The plan is to take the next 12-18 months to identify key markets and the best dealers. If the handpicked dealerships (customer service index scores will be among criteria) are not already part of the DC family, they must be standalone, Penske says. Dual-franchised dealers would need separate showrooms for Smart.
A nationwide, around-the-clock SOS technical helpline will be established for the security of buyers traveling in areas without a dealer presence, Penske says.
In March, DC announced the new business model for Smart is a return to its roots: the unique Fortwo that started the brand.
Expansion with the larger Forfour and a utility vehicle for the U.S. turned out to be a “journey that was not taking us anywhere,” Zetsche says.
Killing the Forfour and restructuring Smart resulted in a €1.1 billion ($1.3 billion) charge in 2005.
Limiting the scope of the brand to one vehicle, the 2-door Fortwo available in a three models (two trim levels and a cabrio), is a profitable business model, Zetsche says.
The brand will start to earn money next year, he says.
The second-generation Fortwo will bow in the U.S. with all three versions.
All U.S. models will be powered by a new 64-hp engine, in naturally aspirated and turbocharged versions, supplied byMotors Corp., expected to achieve about 40 mpg (5.9 L/100 km) in combined city and highway driving.
That differs from the Canadian market, where the current Fortwo is available only with a diesel engine. The second-generation model will be offered with a choice of diesel or gasoline engine.
Penske says UAG already is exploring the addition of a diesel-powered Fortwo for the U.S. in the future, as well as studying the viability of a hybrid version.
Zetsche says the pending Fortwo was designed with the U.S. market in mind and meets all regulations and requirements, both safety and environmental.
Neither Zetsche nor Penske will provide anticipated volume for the U.S. but they take some confidence from the Canadian experience, where 2005 sales were forecast in the 1,500 range and ended the first full year on the market with 4,080 units sold.
With 915 sold in 2004 and 1,524 deliveries through May this year, Smart has sold a total of 6,519 units in Canada, according to Ward’s data.
Globally, Smart has sold more than 750,000 units since its inception, Zetsche says.
The Hambach plant currently has capacity for 140,000 units, with the ability to increase that number by 30%, Penske says.

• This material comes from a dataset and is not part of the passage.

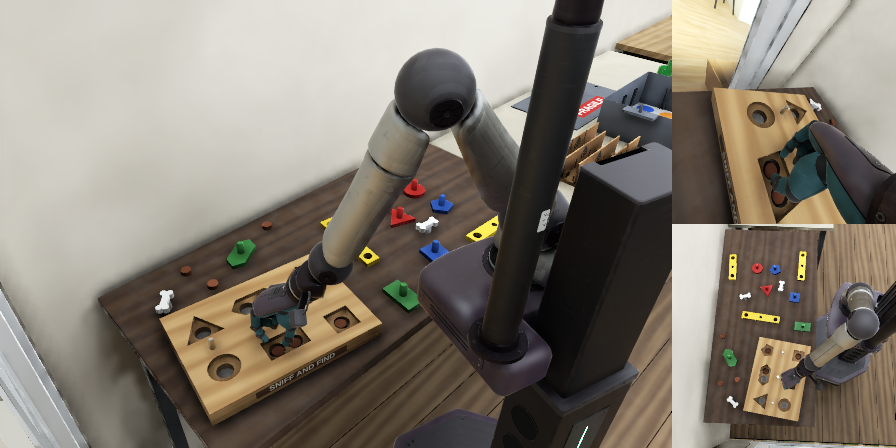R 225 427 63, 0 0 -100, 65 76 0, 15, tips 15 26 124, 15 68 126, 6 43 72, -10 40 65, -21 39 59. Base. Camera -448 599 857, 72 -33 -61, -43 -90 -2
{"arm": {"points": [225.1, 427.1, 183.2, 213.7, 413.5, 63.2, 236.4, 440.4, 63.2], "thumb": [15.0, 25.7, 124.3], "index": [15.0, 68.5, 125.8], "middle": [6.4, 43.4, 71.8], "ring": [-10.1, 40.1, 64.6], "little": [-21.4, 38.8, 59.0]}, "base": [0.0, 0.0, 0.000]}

Zetsche says there are no plans to build Smarts in the U.S.
Feedback from showing the Fortwo at the 2005 North American International Auto Show in Detroit confirmed the time was right to bring Smart to the U.S., Zetsche says.
The idea of bringing Smart to the U.S. was met with smirks in 2000, but conditions have changed, making an urban car appealing, he says, pointing to increased congestion in many cities; a shortage of parking spaces; and higher gasoline prices.
The business case, deliberately conservative, is not dependent on gas prices remaining high – but certainly benefits from current levels, with little reason to believe they will fall, Zetsche says. Even if currency rates become less favorable, the business case is sustainable, he adds.
In addition to high fuel economy, the tiny car has significantly lower emissions than most models on the market.
Adding fuel-efficient Smarts will help Mercedes in meeting corporate average fuel economy requirements, Zetsche says.
While equipped with many safety features, including an array of airbags, antilock brakes and electronic stability control, and having performed well in crash testing, Penske says he knows there will be an educational process to convince consumers the tiny vehicles are safe.